However, the Syrian refugee who founded the Peace by Chocolate confectionary is also drawing scientific support — particularly on the suggestion this may simply be the beginning of more serious floods.

Environment Canada records indicate the torrent that destabilized the private road to Hadhad's factory came after 66 millimetres of rain fell in under three hours — a once in a hundred years event.

Megan Kirchmeier-Young, a research scientist at Environment Canada, says overall rising temperatures are likely to lead to more of the same, while cautioning it is hard to link a single event to human-created global warming.

"The important thing with climate change is we have high confidence that daily extreme precipitation will increase with warming temperatures," said Kirchmeier-Young, co-author of a chapter in the Canada's Changing Climate Report, published in April.

Her work in the report is a summary of the latest federal research on the coming impact of climate change.

"A warmer atmosphere has more moisture, and so when you have a rain event, it will have more rainfall," she says.

Rick Fleetwood, the director of Atlantic climate services for Environment Canada, says overall records of the past century collected by his service don't show a recent spike in extreme precipitation events.

However, some climate researchers are looking at American data as evidence Canadian precipitation records may be spotty.

Natalia Moudrak, director of climate resilience at the Intact Centre on Climate Adaptation at the University of Waterloo, notes the federal government itself has stated that there's a shortage of observation centres for extreme precipitation amounts.

Ontario's environmental commissioner noted in a 2018 report that "much flooding is caused by small convective storms that may be no more than 10 kilometres across, while weather monitoring stations may be hundreds of kilometres apart."

Meanwhile, in the United States, which has a much denser network of observational stations, a 71 per cent increase in heavy rain events was noted in the country's northeastern region from 1958 to 2012.

"This can be extrapolated further north.
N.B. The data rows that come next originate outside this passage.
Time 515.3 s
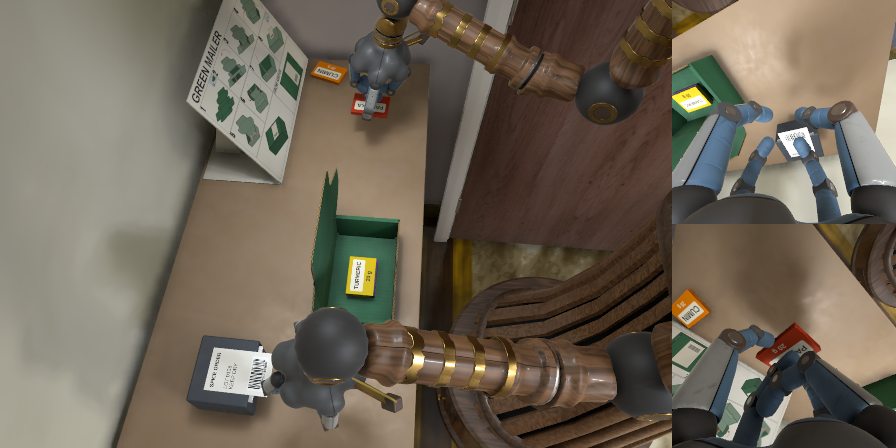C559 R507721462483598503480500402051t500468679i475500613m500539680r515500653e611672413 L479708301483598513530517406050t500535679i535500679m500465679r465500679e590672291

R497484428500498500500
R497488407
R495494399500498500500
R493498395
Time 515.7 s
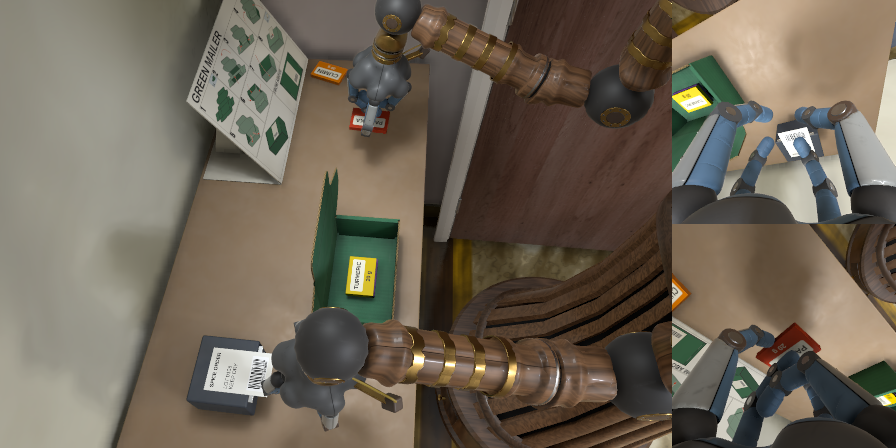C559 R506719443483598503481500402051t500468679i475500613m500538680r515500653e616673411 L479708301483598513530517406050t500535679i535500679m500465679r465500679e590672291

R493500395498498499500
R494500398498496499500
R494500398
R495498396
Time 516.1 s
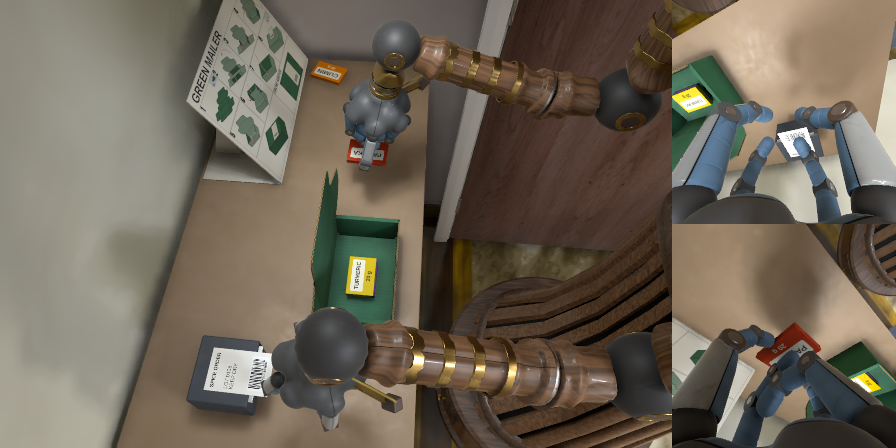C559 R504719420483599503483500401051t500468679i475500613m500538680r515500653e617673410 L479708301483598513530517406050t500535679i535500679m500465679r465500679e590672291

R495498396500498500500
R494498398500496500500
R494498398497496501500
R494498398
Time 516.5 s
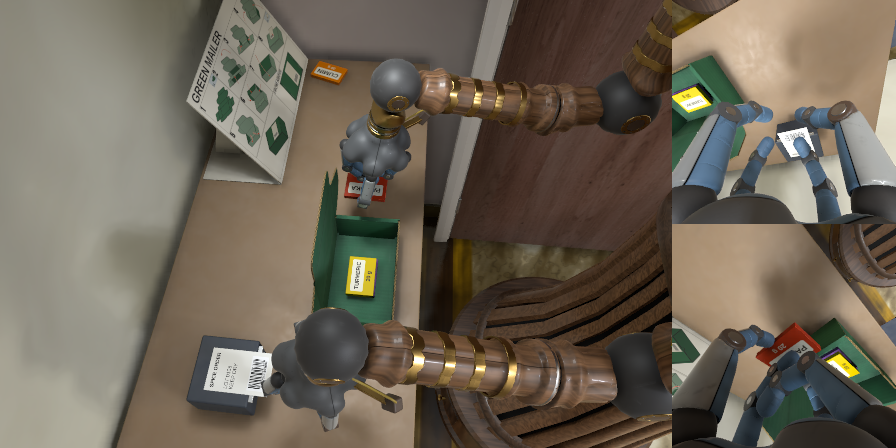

The weather patterns don't stop because of the political border," Moudrak said in a telephone interview.

She adds this information should be noted by governments and citizens, and used to prepare adaptation measures in anticipation of further flash floods, sewage system overloading and road damage.
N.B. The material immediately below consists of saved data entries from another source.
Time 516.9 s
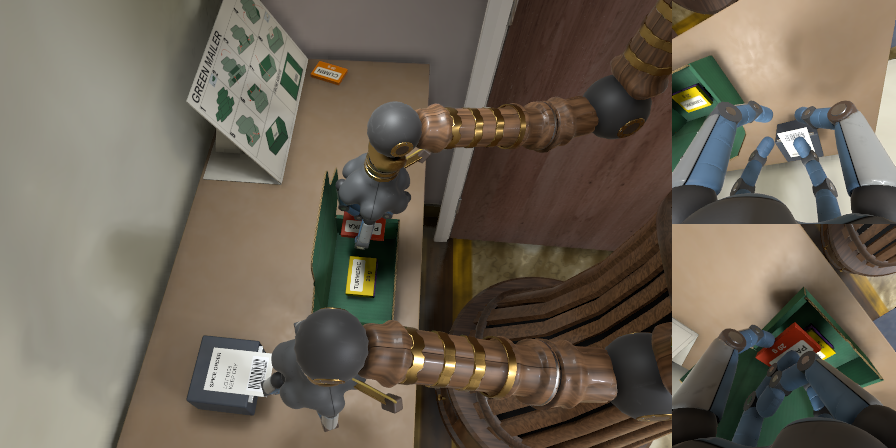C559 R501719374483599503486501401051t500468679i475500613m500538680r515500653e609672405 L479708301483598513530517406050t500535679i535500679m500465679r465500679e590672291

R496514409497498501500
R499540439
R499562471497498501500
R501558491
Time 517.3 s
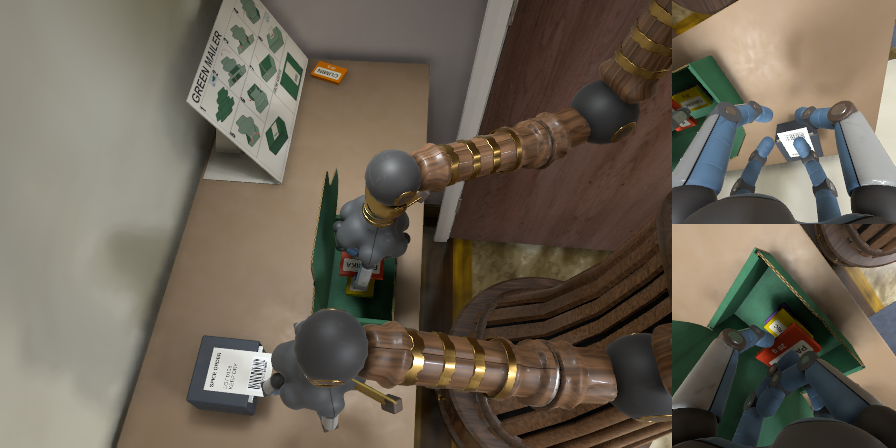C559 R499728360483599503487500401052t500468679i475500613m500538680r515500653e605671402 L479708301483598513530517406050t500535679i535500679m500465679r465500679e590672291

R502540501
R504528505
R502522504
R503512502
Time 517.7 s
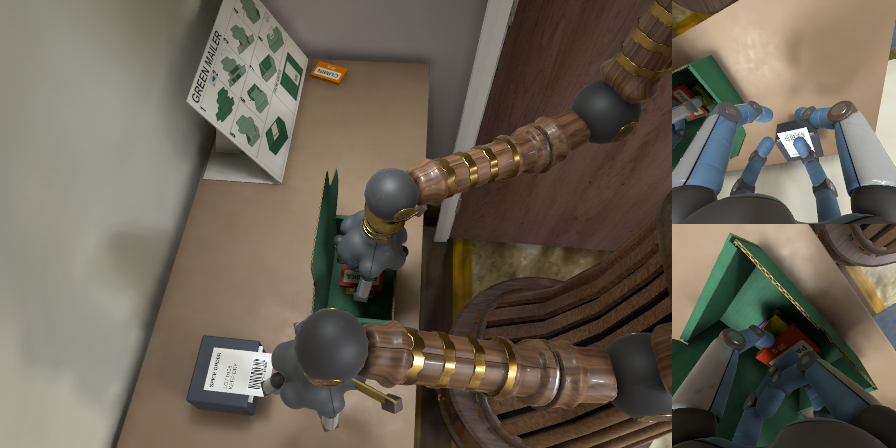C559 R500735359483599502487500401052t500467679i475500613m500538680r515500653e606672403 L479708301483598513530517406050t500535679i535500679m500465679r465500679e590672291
"There is more flooding to come," she said. "There is an urgent need to prepare for this in Atlantic Canada."

The researcher also said she's grateful that the total rainfall in Monday's Antigonish downpour was picked up by the single volunteer monitoring station and forwarded to Environment Canada, as often such localized events aren't recorded in Canada.
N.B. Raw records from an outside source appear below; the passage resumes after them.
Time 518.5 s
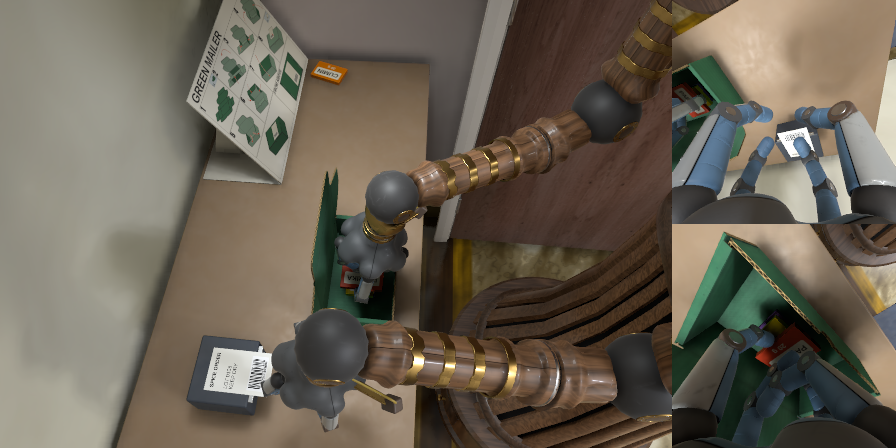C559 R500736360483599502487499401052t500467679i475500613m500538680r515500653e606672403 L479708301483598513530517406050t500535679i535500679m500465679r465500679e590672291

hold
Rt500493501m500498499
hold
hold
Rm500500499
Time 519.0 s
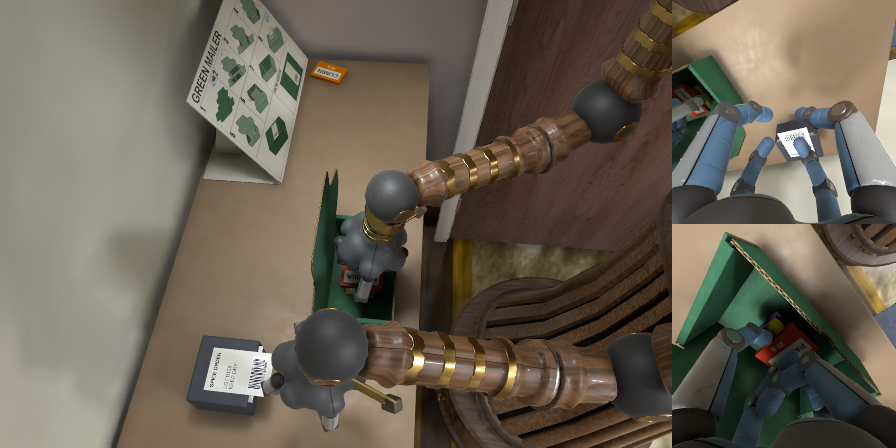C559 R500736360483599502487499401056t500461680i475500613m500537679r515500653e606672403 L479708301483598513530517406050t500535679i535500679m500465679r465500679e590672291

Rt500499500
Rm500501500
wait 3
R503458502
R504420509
The downpours can wreak havoc on communities and the pocketbooks of homeowners who are far from the coast.

Heavy rains in Toronto on July 17 led to flooding of streets and citizens abandoning their vehicles.

In October 2016, portions of Sydney, N.S., were inundated by a sudden dump of over 225 millimetres of rain in a short period of time, damaging homes and flooding the city.

In 2014, Burlington, Ont., residents were shocked after a massive thunderstorm flooded basements through lower lying areas of the community.

A spokeswoman for Nova Scotia's Transportation Department said the rain caused flooding and washouts in various areas of Antigonish, though the collapse shown in Hadhad's video was on a private road.

"Repairs have begun and will continue for the next few days. No roads are impassable," wrote Marla MacInnis, a spokeswoman for the Transport Department.

She said all new provincial highway and building infrastructure is designed to withstand expected climatic conditions.